ADDIO A OMAR SHARIF, LA LEGGENDA ARABA FU UN GRANDE DOTTOR ZIVAGO
FU ANCHE CANDIDATO ALL’OSCAR PER “LAWRENCE D’ARABIA”
Addio all’attore Omar Sharif, l’attore egiziano diventato la “leggenda araba” di Hollywood come protagonista e co-protagonista di grandi classici come Lawrence d’Arabia e Il Dottor Zivago.
Sharif aveva 83 anni e da poco il figlio Tarek aveva reso noto che soffriva di Alzheimer.
La notizia è stata data dai siti egiziani e poi rilanciata dalla BBC.
Nato nel 1932 ad Alessandria, in Egitto, per il suo ruolo in Lawrence d’Arabia era stato candidato all’Oscar.
Sharif (il cui vero nome era Michel Dimitri Shalhoub), figlio di genitori libanesi, era nato ad Alessandria d’Egitto.
Diplomato all’inglese Victoria College, laureato in matematica e fisica al Cairo, scoprì il cinema quasi per caso nel 1953 grazie al regista Youssef Chahine, che lo scelse per Lotta sul fiume.
In otto anni interpretò oltre 20 film in Egitto, tra cui La castellana del Libano e I giorni dell’amore, che vennero distribuiti anche in Italia.
Per sposare l’attrice Faten Hamama si convertì all’Islam e scelse il nome che lo accompagnerà per la vita, Omar El Sharif.
Omar Sharif inizia la sua carriera d’attore con un ruolo nel film egiziano “The Blazing Sun” nel 1953; il primo film in inglese arriva però solo nel 1962. quando Sharif è chiamato a interpretare Shar?f ‘Ali ibn al-Khar?sh in “Lawrence d’Arabia”. Ecco una delle scene tratte dal film di David Lean
Così si presentò a David Lean che stava scegliendo il cast per Lawrence d’Arabia nel 1961: Lean gli affidò il ruolo dello Sceriffo Alì, tra Peter O’Toole, Anthony Quinn e altri grandi nomi del cinema anglosassone.
La nomination all’Oscar del ’63 fu la naturale conseguenza e gli aprì le porte di Hollywood.
In Italia prestò il suo fascino esotico a film come La caduta dell’impero romano, Marco Polo e Gengis Khan.
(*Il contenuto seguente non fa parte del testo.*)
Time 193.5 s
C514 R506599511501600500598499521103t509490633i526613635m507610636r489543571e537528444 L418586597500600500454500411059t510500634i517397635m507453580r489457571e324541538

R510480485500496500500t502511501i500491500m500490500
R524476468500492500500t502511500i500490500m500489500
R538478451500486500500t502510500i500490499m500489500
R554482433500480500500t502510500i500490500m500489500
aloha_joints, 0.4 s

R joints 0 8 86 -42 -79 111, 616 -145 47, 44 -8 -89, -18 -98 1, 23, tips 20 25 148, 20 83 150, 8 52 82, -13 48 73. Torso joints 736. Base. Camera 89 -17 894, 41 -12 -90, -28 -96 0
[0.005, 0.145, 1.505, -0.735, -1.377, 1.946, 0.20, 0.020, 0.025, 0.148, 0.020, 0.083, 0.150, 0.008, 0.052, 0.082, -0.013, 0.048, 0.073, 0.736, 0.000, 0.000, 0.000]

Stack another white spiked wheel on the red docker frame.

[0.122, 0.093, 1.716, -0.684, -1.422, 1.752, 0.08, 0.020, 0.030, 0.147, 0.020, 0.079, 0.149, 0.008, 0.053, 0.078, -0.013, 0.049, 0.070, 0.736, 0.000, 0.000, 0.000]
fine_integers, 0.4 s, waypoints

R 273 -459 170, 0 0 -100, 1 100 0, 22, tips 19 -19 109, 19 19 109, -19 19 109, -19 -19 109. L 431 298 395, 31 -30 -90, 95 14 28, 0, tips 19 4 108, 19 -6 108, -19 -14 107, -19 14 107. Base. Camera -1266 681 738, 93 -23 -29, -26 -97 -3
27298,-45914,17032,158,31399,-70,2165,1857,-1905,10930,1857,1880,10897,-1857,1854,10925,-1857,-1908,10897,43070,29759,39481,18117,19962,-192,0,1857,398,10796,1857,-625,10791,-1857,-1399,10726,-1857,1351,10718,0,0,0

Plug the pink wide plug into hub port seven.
Poi Lean lo travestì da russo per l’adattamento del Dottor Zivago (1965).
Il successo fu planetario, accompagnato da un Golden Globe che a sorpresa non andò di pari passo con la candidatura all’Oscar.
Tra le sue successive interpretazioni vanno ricordate C’era una volta di Francesco Rosi, La notte dei generali di Anatole Litvak e Funny Girl a fianco di Barbra Streisand, della quale si innamorò subito.
Nell’immaginario collettivo ha incarnato la figura di un uomo ricco, bello, famoso, adorato dalle masse e conteso dalle donne più affascinanti del pianeta.
Oltre al francese e all’inglese imparò l’italiano, il greco e il turco.
Appassionato di bridge, su cui ha pubblicato anche un manuale, era entrato nella lista dei ‘top players’ del gioco.
“Finisci a fare una vita – ha raccontato nella sua autobiografia – in totale solitudine: alberghi, valigie, cene senza nessuno che ti metta in discussione. L’attrazione del tavolo verde per me diventò irresistibile. E ci ho sperperato delle fortune. A un certo momento ho capito e ho deciso di smettere anche con il bridge per non sentirmi prigioniero delle mie passioni. Facevo film per pagare debiti – ricordava ancora – e alla fine mi sono stufato”.
Nel 2005 era stato oggetto di una fatwa in occasione della sua interpretazione di San Pietro in una fiction italiana.
Dopo la quale Sharif ha deciso di tornare a vivere in Egitto insieme al suo unico figlio, Tarek, e i suoi due nipoti, di cui uno – che si chiama come lui – è a sua volta attore.